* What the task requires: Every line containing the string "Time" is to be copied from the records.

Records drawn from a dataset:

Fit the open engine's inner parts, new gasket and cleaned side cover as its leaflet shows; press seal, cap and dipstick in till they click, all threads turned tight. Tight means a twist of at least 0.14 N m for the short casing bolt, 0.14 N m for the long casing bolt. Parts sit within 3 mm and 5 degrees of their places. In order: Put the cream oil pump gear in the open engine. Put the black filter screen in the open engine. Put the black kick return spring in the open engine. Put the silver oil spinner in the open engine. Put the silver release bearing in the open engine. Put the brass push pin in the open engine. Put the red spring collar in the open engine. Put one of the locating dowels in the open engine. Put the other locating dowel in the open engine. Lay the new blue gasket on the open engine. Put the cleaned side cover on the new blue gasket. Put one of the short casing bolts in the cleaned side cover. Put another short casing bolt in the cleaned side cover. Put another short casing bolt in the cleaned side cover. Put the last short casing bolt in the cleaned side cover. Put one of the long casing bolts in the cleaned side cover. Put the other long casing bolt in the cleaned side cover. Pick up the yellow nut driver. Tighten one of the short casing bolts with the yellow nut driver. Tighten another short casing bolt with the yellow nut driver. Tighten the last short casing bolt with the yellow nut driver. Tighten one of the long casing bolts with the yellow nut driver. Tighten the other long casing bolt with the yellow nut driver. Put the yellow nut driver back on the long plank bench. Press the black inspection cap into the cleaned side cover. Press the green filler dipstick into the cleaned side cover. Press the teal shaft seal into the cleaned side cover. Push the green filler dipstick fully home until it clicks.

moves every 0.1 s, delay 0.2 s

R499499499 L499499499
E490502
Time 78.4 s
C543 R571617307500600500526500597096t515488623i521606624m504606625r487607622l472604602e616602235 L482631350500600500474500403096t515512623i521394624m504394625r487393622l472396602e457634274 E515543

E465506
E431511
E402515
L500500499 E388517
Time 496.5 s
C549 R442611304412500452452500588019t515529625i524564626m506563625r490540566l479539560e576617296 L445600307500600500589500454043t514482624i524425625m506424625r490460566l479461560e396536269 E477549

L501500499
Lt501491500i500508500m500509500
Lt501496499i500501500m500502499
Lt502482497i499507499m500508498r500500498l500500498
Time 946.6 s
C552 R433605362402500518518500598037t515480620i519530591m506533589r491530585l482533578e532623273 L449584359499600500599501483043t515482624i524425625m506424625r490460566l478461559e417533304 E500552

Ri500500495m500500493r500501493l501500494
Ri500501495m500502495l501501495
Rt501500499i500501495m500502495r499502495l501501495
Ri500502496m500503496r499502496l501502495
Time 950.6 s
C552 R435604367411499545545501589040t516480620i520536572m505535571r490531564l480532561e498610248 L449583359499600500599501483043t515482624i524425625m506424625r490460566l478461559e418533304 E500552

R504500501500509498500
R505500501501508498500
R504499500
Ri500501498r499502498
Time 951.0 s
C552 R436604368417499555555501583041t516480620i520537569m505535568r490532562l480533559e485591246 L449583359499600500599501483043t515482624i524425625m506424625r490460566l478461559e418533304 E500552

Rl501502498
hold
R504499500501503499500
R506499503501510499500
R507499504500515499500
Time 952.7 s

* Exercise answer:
Time 78.4 s
Time 496.5 s
Time 946.6 s
Time 950.6 s
Time 951.0 s
Time 952.7 s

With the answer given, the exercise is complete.